Хотя очень много положительного есть и там. Если бы, например, глубокие знания нашей национальной психиатрии соединить с финансовыми возможностями и материальным западным оснащением, то это была бы самая мощная психиатрия в мире. Когда я видела в Америке частную психиатрическую клинику с изолятором и бронезащитными стеклами, палаты, обитые мягким материалом, поле для гольфа при больнице, конюшню, огромные комнаты для ароматерапии, прекрасные одноместные и двухместные палаты… У нас таких условий нет. Но зато у нас пока что есть мозги, были, по крайней мере, у старой гвардии.
— Сейчас стало модно снимать исторические фильмы про маньяков, их биографии. В сценарии ведь тоже стараются использовать психологический портрет того или иного преступника. Похожи?

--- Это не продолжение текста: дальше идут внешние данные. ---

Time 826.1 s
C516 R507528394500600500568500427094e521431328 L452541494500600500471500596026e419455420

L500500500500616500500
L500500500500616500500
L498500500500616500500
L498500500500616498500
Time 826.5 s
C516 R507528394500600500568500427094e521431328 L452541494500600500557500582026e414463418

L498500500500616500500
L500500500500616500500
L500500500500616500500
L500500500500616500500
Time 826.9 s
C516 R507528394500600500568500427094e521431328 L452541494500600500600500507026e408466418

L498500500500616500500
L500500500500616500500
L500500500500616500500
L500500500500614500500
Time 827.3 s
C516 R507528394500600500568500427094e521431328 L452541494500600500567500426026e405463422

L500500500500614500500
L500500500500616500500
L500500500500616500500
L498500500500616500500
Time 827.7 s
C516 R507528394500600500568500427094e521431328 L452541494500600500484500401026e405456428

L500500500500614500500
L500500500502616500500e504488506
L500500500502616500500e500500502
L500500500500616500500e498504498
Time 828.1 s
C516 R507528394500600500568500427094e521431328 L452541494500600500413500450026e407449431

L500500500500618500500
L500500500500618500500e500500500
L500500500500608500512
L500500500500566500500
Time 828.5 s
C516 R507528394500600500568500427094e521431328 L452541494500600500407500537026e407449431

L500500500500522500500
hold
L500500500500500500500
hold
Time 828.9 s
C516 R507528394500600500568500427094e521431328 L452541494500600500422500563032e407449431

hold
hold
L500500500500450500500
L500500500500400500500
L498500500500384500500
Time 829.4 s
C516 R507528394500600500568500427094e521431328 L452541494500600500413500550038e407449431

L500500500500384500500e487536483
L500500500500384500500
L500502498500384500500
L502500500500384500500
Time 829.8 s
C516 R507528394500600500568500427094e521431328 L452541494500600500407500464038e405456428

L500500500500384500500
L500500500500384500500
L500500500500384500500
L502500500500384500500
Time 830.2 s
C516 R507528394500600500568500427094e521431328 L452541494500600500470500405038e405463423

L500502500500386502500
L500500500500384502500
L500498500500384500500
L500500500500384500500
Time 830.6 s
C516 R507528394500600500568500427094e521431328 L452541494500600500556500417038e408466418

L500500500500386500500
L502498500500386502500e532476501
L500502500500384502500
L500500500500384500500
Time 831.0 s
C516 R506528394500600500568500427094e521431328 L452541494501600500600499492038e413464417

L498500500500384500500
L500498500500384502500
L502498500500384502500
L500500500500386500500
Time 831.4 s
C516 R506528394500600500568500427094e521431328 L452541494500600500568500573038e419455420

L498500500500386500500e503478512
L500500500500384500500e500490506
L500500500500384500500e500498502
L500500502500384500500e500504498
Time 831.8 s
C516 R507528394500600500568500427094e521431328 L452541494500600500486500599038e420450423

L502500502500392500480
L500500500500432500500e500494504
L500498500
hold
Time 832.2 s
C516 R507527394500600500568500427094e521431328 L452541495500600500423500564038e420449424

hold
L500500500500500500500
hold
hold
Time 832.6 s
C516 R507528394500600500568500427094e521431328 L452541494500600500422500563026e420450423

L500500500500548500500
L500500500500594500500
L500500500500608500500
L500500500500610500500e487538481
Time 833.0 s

— Если честно, то я этого не понимаю. Вот о таких людях, как мой папа, как Бураков, как следователи, которые раскрывают тяжкие преступления против личностей, надо снимать. О порядочных людях и надо, а не смаковать все это.
— Слушайте, но говорили же, что в Советском Союзе маньяков не было и все было идеально. Но на самом же деле помимо Чикатило были и другие. Просто лицемерили и скрывали истинное положение вещей. Разве это хорошо?
— Маньяки, конечно, всегда были, есть и будут. Потому что это патология, которая свойственна небольшому проценту людей. Говорить об этом нужно, я считаю, но с точки зрения просвещения, а не так, как это происходит сейчас, когда главный герой — сам маньяк, и исследуется его «богатый внутренний мир». Героями были те, кто его вычислил и поймал. И надо на их примере объяснять что-то ценное, что-то важное, моральное, чтобы окружающие становились лучше и милосерднее. Показывать надо, как он дошел до жизни такой и как сделать так, чтобы определить его еще до того момента, когда он начал зверствовать. Понимаете? Зло было и есть всегда, но хорошие люди должны объединяться и противостоять этому.